It's also useful for understanding how & why artefacts decay -- how they meet their end. I'm excited now to be tossing my hat in the ring.
I had asked a question about aluminum cans rotting at the beach.
I wanted to learn just what makes a soda can break down like the ones I had collected, and how long it really takes. It turns out, there are actually some really interesting experiments with how to corrode aluminum cans. But nothing that I found showed the natural effects of beach and ocean and salt.
So I decided to do an experiment of my own. From what I had learned, it seemed a can doesn't rot just because of seawater -- it also needs iron nearby to help it corrode. This seemed a good place to start my test. I would run a controlled experiment -- I'd put two cans in two buckets of seawater. One bucket would have iron nails in it, the other wouldn't.

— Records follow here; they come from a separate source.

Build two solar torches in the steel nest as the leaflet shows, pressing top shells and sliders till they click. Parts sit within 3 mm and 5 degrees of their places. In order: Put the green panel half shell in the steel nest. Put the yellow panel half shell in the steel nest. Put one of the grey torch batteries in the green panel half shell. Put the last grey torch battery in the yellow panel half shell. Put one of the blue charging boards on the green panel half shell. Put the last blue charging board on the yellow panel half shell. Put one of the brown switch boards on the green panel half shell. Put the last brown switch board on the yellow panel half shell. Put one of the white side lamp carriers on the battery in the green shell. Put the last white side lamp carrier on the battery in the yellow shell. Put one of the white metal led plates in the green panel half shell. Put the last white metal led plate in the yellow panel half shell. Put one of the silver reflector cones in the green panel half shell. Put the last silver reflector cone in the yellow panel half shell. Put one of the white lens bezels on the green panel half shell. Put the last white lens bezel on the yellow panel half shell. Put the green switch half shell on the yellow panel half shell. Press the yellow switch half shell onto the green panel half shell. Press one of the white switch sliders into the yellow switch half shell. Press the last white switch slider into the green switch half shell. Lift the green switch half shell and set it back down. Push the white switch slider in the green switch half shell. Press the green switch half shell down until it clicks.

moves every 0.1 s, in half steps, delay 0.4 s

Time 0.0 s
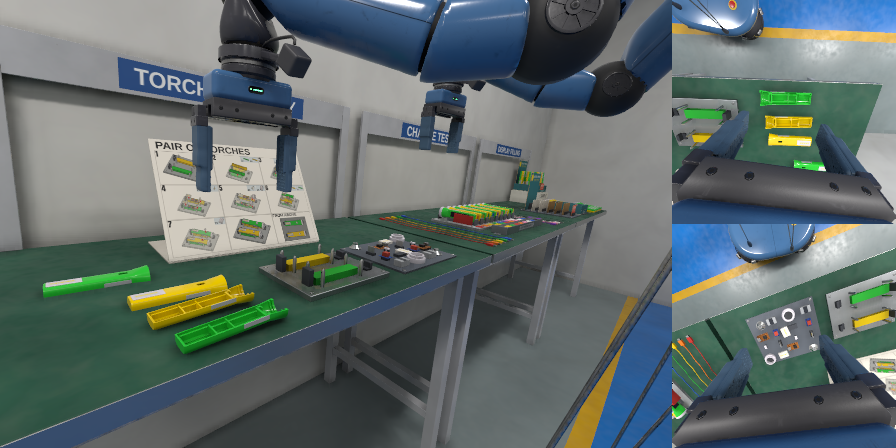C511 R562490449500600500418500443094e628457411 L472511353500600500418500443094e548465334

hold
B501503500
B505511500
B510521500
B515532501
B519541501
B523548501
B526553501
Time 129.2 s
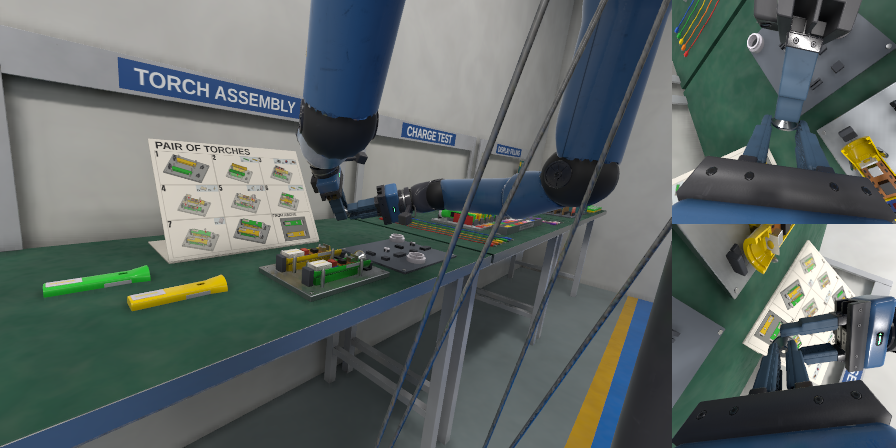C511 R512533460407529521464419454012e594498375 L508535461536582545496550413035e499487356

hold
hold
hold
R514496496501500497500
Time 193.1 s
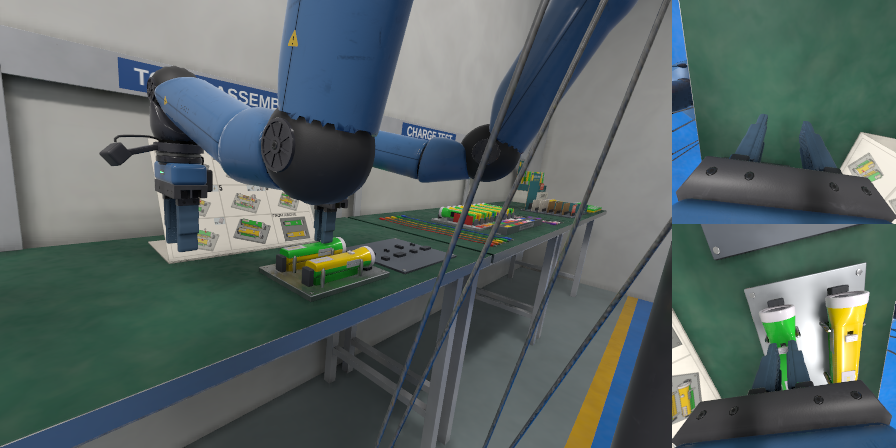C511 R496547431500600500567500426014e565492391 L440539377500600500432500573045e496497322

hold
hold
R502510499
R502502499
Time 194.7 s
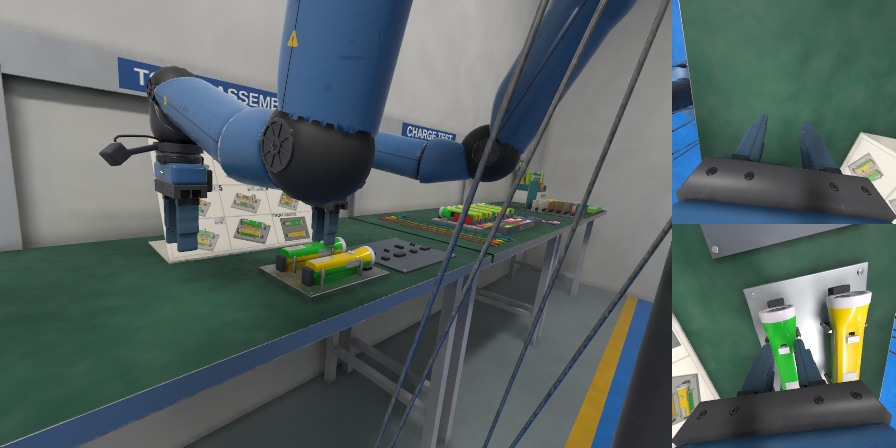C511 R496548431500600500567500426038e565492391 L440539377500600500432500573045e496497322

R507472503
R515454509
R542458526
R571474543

This morning I grabbed an empty 5-gallon bucket from our condo's basement, went to Ocean Park, and filled it up in the ocean. I stopped at Hannaford's and picked up a 12-pack of ginger ale, then headed home. Cut the tops off of two milk jugs, emptied two of the cans (but left them unwashed to better simulate a can tossed out at the beach), and grabbed a handful of nails from the toolbox.
At 9:15AM, 5/25/2010, I filled each milk jug up with 2 1/2 quarts of the seawater, dumped the nails into one of the jugs, and put one can in each jug.
Lastly, I put a little clingwrap lightly over each jug to slow evaporation but still allow oxygen from the air to get in, and set the jugs off in a corner.